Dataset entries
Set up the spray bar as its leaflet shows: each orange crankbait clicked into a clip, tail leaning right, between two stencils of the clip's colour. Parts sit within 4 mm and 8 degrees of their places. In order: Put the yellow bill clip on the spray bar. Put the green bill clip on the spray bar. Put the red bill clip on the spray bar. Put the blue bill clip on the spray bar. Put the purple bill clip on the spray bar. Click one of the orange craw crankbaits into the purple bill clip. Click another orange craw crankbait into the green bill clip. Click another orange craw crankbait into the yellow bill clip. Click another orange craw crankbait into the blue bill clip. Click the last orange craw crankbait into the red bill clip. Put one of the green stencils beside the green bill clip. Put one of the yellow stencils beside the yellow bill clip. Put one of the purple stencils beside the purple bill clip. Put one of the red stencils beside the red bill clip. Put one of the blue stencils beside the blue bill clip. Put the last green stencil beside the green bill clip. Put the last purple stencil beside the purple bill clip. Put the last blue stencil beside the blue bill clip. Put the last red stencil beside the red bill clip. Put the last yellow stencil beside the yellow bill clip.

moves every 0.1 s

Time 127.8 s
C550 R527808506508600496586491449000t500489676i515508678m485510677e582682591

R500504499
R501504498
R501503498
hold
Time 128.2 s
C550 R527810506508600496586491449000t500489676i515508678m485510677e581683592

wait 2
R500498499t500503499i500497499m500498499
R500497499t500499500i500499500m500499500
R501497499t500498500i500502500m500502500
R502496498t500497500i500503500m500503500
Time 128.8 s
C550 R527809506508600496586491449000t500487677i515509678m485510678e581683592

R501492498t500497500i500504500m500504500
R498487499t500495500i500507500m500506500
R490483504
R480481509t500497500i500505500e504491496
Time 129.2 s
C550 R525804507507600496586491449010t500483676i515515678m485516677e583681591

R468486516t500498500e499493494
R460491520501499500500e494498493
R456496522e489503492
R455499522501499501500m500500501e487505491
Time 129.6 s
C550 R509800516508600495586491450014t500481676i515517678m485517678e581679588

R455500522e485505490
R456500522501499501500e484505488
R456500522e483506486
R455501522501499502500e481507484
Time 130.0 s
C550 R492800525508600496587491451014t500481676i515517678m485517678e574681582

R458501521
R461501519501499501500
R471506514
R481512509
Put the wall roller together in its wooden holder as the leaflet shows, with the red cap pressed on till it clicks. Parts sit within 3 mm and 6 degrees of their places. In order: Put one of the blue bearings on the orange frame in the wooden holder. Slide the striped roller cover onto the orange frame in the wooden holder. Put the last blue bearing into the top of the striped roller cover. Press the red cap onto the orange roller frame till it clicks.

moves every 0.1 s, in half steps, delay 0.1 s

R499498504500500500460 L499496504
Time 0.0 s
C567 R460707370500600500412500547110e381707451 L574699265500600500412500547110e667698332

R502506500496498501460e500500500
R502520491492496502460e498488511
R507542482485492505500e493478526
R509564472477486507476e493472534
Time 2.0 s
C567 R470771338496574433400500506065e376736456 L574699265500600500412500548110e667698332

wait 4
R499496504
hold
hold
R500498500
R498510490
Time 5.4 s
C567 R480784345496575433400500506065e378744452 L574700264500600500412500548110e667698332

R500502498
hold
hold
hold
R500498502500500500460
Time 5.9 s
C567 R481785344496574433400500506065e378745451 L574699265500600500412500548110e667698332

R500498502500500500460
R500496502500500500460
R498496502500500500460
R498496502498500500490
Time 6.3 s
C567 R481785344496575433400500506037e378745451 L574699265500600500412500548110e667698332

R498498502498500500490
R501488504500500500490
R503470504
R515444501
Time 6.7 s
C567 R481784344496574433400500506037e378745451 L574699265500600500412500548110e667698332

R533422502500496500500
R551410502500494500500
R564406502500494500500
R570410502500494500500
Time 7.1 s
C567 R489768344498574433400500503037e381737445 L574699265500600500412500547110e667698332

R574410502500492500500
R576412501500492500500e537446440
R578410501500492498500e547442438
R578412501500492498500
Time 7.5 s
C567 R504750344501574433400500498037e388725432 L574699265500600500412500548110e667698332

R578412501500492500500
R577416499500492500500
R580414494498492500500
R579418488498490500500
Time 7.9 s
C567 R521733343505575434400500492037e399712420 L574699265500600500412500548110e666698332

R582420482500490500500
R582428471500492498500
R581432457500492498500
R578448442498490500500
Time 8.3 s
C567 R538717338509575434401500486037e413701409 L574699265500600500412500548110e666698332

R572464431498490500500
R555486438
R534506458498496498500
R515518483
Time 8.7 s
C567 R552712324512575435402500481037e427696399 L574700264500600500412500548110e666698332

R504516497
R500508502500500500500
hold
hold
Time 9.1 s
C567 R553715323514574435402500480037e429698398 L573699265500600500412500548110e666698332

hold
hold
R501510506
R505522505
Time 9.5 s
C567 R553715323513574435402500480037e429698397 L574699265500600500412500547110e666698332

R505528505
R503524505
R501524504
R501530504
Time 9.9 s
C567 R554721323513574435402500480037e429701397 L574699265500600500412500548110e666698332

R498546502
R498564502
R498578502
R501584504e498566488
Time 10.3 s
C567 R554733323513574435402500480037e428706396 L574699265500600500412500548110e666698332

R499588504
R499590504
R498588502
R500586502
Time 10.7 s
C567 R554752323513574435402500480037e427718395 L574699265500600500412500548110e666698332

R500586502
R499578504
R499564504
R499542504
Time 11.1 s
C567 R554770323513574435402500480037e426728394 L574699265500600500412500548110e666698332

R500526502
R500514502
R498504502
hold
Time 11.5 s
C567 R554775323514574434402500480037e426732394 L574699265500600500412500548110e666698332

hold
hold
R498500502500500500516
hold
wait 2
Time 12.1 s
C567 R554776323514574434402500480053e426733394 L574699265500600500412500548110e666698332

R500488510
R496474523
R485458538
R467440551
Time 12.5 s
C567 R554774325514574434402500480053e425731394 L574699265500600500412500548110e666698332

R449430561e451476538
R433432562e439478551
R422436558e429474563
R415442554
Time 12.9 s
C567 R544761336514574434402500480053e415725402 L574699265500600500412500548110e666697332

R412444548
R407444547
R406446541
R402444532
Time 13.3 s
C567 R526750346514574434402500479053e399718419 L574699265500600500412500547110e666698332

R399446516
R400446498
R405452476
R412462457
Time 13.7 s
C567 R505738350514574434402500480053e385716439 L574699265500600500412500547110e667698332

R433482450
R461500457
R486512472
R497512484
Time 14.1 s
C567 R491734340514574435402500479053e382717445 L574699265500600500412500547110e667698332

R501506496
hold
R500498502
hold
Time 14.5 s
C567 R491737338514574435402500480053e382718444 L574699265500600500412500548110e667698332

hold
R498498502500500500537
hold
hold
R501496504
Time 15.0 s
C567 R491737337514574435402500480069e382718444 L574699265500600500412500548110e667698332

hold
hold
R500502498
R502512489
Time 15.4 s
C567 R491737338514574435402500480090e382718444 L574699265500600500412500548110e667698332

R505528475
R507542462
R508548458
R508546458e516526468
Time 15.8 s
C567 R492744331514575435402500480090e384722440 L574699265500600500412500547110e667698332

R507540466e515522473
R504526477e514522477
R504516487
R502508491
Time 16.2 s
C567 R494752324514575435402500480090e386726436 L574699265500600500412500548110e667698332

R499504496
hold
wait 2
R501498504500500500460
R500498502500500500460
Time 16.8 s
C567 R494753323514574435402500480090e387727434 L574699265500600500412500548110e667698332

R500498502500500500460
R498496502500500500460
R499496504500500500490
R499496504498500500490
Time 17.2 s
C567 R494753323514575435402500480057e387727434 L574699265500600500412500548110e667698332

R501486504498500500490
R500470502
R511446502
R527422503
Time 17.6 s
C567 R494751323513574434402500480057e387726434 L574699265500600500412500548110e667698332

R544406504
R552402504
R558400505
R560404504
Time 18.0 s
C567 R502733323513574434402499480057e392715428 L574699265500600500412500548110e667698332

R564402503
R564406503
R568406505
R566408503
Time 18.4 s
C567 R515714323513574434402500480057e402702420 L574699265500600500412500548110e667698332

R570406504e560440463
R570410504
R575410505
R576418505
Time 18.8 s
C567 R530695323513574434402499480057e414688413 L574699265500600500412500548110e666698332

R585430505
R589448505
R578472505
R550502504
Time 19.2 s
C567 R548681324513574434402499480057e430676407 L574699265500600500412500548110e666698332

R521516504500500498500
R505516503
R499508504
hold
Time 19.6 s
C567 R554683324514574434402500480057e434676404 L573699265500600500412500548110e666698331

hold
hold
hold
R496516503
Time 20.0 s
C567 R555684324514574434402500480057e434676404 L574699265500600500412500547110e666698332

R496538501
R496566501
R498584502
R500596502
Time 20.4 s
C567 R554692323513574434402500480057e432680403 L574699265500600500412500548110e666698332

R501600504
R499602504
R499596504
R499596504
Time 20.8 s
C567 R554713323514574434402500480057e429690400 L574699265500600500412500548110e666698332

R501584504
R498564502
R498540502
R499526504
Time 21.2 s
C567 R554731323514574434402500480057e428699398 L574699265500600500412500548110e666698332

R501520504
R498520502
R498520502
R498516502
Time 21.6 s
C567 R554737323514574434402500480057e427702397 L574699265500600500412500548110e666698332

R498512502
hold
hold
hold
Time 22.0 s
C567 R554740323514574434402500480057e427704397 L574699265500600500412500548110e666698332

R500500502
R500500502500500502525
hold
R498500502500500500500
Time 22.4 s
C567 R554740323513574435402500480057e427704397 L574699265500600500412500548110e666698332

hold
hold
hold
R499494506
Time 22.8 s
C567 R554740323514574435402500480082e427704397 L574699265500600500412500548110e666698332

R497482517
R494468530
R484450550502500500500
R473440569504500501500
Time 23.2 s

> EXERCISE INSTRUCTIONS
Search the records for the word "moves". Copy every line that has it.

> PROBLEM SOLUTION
moves every 0.1 s
moves every 0.1 s, in half steps, delay 0.1 s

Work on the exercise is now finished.